Disk Hygiene
Prevent disk and inode exhaustion with a role that bundles five focused configcrates. Each configcrate enforces one cleanup policy — assign the whole role or pick individual configcrates.
The Role
# stacks/roles.vgo
roles:
- name: disk-hygiene
configcrates: [logrotate, journal-cap, tmp-aging, package-cache, docker-prune]
Assign it to a node:
match:
- pattern: "*.web.example.com"
roles: [bastion, disk-hygiene]
Configcrates
logrotate (already exists)
Installs logrotate and enforces rotation for /var/log/*.log and /var/log/*/*.log.
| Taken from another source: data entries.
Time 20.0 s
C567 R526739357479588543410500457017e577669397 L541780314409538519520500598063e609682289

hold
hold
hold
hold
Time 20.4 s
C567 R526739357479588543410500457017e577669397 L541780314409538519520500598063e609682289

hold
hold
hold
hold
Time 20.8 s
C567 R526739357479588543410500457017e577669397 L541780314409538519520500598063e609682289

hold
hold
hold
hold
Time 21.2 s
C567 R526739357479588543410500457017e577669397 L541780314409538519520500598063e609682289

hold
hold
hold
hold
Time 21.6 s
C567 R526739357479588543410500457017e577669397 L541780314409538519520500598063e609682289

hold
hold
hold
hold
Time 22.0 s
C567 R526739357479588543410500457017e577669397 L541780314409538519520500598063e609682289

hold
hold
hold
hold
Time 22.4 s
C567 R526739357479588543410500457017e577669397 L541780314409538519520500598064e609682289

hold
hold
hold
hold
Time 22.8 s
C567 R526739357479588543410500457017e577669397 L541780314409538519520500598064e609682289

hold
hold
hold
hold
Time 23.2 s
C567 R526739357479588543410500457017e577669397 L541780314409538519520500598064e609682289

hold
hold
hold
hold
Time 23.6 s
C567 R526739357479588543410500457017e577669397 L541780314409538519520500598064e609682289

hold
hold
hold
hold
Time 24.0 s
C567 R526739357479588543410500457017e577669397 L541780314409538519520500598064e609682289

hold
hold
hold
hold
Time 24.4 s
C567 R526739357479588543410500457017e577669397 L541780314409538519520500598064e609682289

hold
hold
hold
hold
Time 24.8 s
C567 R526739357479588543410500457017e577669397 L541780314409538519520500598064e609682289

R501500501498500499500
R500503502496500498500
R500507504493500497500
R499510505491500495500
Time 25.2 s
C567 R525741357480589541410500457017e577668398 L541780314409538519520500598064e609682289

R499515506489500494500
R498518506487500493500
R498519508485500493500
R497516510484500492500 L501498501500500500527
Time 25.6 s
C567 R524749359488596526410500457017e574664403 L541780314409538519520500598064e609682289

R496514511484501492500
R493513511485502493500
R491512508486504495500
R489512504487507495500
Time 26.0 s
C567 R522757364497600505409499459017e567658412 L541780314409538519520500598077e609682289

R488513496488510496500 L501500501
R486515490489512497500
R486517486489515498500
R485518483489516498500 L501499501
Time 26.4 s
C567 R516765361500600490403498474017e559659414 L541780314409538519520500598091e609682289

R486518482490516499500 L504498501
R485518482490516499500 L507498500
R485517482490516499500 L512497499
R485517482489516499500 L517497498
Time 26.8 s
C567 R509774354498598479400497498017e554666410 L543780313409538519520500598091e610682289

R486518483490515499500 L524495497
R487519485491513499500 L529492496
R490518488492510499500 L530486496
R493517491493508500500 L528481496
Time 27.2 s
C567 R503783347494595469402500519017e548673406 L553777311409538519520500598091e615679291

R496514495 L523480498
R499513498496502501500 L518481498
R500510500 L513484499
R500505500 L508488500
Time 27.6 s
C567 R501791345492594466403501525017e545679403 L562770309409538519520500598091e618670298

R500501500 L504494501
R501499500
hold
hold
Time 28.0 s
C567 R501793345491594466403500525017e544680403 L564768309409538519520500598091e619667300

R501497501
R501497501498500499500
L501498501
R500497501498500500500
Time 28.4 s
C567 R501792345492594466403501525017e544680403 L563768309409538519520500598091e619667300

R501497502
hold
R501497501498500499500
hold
Many service configcrates (nginx, postgresql, haproxy, etc.) ship their own logrotate resources — this configcrate covers the system-wide catch-all.
journal-cap
Drops a systemd-journald config into /etc/systemd/journald.conf.d/ that caps total journal size and retention:
vars:
journal_max_use: "500M" # max disk space for journal files
journal_max_retention: "30day" # delete entries older than this
Notifies systemd-journald to reload after changes.
tmp-aging
Writes a tmpfiles.d config that removes old files from /tmp and /var/tmp:
vars:
tmp_max_age: "7d" # /tmp cleanup threshold
var_tmp_max_age: "30d" # /var/tmp cleanup threshold
Enforced by systemd-tmpfiles-clean.timer (runs daily on most distros, no extra service needed).
package-cache
OS-family conditional — prevents stale package downloads from accumulating:
- Debian/Ubuntu: Sets
APT::Periodic::AutocleanIntervalso apt removes superseded.debfiles every N days (default 7). - RHEL/Fedora: Sets
keepcache=0indnf.confand runsdnf clean allif the cache exceeds 500 MB.
docker-prune
Creates a systemd timer that runs docker system prune -af on a schedule. Removes stopped containers, dangling images, unused networks, and build cache older than prune_age:
vars:
prune_age: "168h" # 7 days
prune_schedule: "weekly" # systemd OnCalendar value
All resources are gated with when: "has_command('docker')" — the configcrate is a no-op on machines without Docker.
Per-node overrides
Override vars from the match block or from common.vgo:
match:
- pattern: "build-*.ci.example.com"
roles: [disk-hygiene]
vars:
journal_max_use: "200M"
tmp_max_age: "1d"
prune_schedule: "daily"
prune_age: "24h"
What this doesn't do
This role enforces preventive policies — it configures the system so disk usage stays under control. It does not:
- Scan for and delete arbitrary large files. Use
vigocli queryto find large files across the fleet when an alert fires. - Alert on disk/inode thresholds. That's the job of the disk trait collector + server-side alerting (webhooks/SMTP).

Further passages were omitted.